Graham is possibly the most academically-minded investor of all time. He not only took a purely mathematical approach to investing but also used his knowledge to improve his principles and formulas to educate future investors.

“The underlying principles of sound investment should not alter from decade to decade, but the application of these principles must be adapted to significant changes in the financial mechanisms and climate.”

The heart of Graham’s strategy was value. He did not purchase shares assuming a company would have success with a new product or venture. Instead, he found companies that already had solid book values but were selling below their logical prices. He spurned the idea of buying trendy or on-the-rise stocks and believed most investors were just speculators.

“Basically, price fluctuations have only one significant meaning for the true investor. They provide him with an opportunity to buy wisely when prices fall sharply and to sell wisely when they advance a great deal.”

Graham’s principles would have no credibility if they had not proven so effective. His concept of a close analysis of a company’s books proved to be extremely useful in an age when few others were doing the same. On one occasion, Graham’s analysis found that the Northern Pipeline Company was trading for $65 a share when it had railroad bond assets worth $95 a share. He purchased a large number of shares and convinced the company to sell the assets, resulting in a $70 dividend.
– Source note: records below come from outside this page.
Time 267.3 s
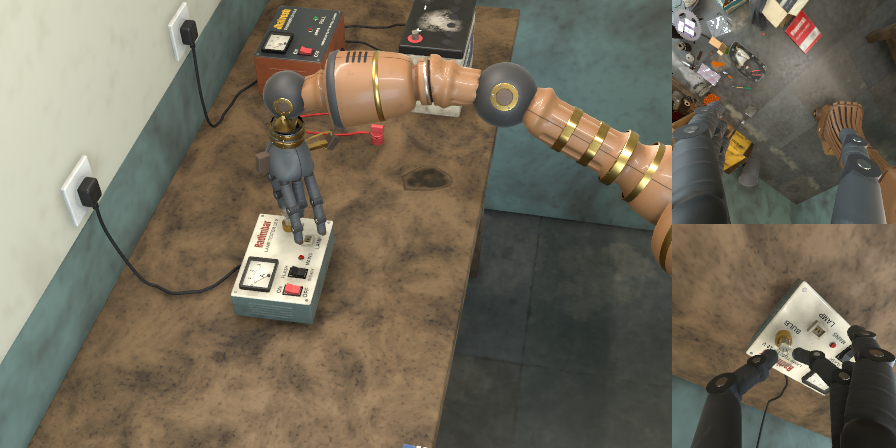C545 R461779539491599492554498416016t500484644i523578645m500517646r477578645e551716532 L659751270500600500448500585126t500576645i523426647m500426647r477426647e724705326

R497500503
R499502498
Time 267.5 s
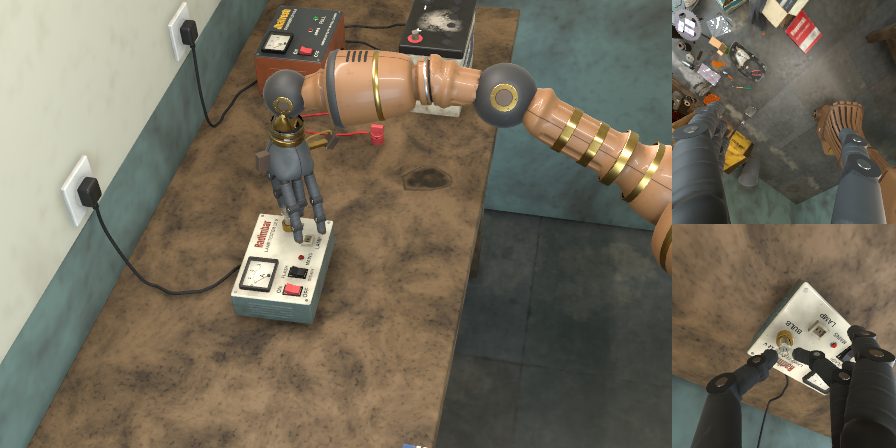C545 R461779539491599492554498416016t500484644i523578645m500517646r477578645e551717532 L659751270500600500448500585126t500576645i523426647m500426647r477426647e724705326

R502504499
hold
Graham walked away with a huge profit, simply because he was willing to look at the fundamentals of a company.

Most businesses change in character and quality over the years, sometimes for the better, but perhaps more often for the worse. The retail investor need not watch his companies’ performance like a hawk, but he should give it a good, hard look from time to time.

The only problem with Graham’s investment approach is that it will never allow modern investors to be as successful as he was. The market has become much more efficient since the early 20th century. Scores of professional analysts with access to incredible amounts of data have left no obvious investments unchecked. Still, investors can find value stocks wherever a good company is ignored for being “boring” or temporarily unsuccessful. Just as speculation makes some stocks needlessly expensive, it makes others unexpectedly cheap.

To achieve satisfactory investment results is easier than most people realize; to achieve superior results is harder than it looks.

Philanthropy

Though he did not create private foundations nor publicize charitable donations, Graham was a very generous man. He often did expensive favors for his friends and always made enough time for those who wanted to talk. Most shockingly, he would give out stock advice to individuals, telling them the companies he intended to invest in, which allowed them to get in on a good buy without investing with his company.

Probably the most philanthropic act Graham undertook was publishing his books. In his writings, he outlined the strategies investors could use to make money in the same way he did. Graham owed much of his success to being different from other investors. Yet, he felt so compelled to teach others; he willingly gave away secrets and damaged his own ability to make profits for himself.